If the goal was liturgical renewal, was it really necessary
to so violently overhaul the form of the Mass that people had to
lose the sense of continuity with the Tradition? If you're
tempted to protest that observation, please stop and recall the
folk group bawling Blowin' in the Wind as a communion hymn in
1968. People in my generation grew up with no sense of continuity
at all -- the only things valuable and valued were innovations
and novelty. And look at the devastation that resulted.
I readily concede the usefulness of the vernacular, and that
there were aspects of the Liturgy which needed revision, but the
rite we used for Mass before the Council was truly ancient,
well-established by the time of Gregory the Great, and gave full
expression to the vertical dimension of worship. The richness of
that rite, very conservatively revised where needed, traditional
ceremonies intact and made more accessible to the people through
use of the vernacular as appropriate, and with texts carefully
married to plainchant and with good hymns, could have resulted in
every parish having the kind of experience I have with the good
folk of St Athanasius -- the profound sense of joining together
in a communal stepping into the worship and submitting ourselves
to the rhythms of the Liturgy and Tradition of the Church. And
had that been done, Catholics might not have gotten the
impression that, the Mass having been turned upside-down,
everything else in the Church's teaching was up for grabs, too...

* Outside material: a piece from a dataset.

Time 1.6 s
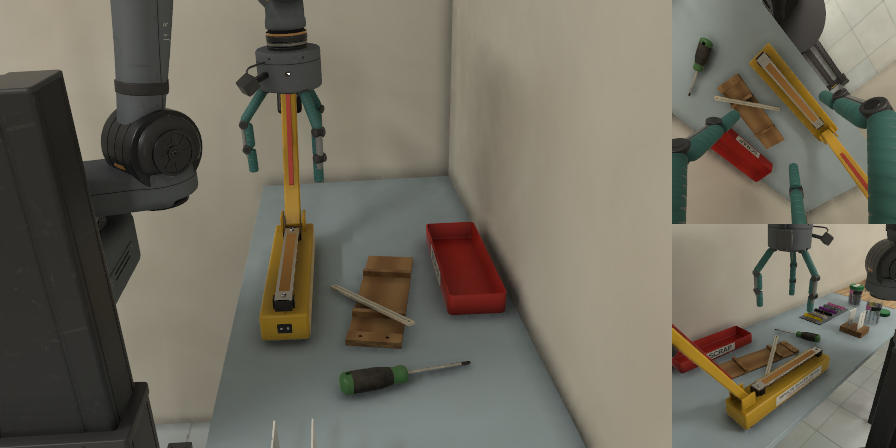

Presently, the music, manner of celebrating, and entire
atmosphere of the Novus Ordo all too often leaves one feeling
that this is a prayer service cobbled together by the relative
genius of the participants; there's no sense of anything having
been handed on at all.
And this is especially true at major ceremonies. It seems
that, every time I am present for a liturgy celebrated by a
Bishop, he experiences the driving need to assert that he is the
host of the occasion -- lengthy commentaries from him open and
close the rite (after he has marched down the aisle as though he
were running for re-election, kissing babies and glad-handing
congregants). But it is Jesus Who is the Host of the occasion;
and I know that I have experienced this most notably at the
Anglican Use Mass.
That there is something lacking in the Novus Ordo is beyond
question, as far as I can see -- it was to have been the occasion
of a great renewal, and after thirty years we can look back and
see how many people simply stopped coming to Mass! Being able, as
a Priest, to celebrate with a different rite has perhaps given me
a new perspective on something I find lacking in the revised
Liturgy. It has certainly convinced me that there is something
wrong with the president'sā role as currently understood,
enthroned as I am in my Captain Kirk chair, facing the people and
dialoguing with them. I'd dearly love to be free of the tyranny
of that Chair. I really long to be able to skip the dialogue,
abandon the liturgical talking points and the jabbering and the
chatter, and to be able to --have you guessed?? -- just go with
my People to the Altar of God, to God who giveth joy to my youth.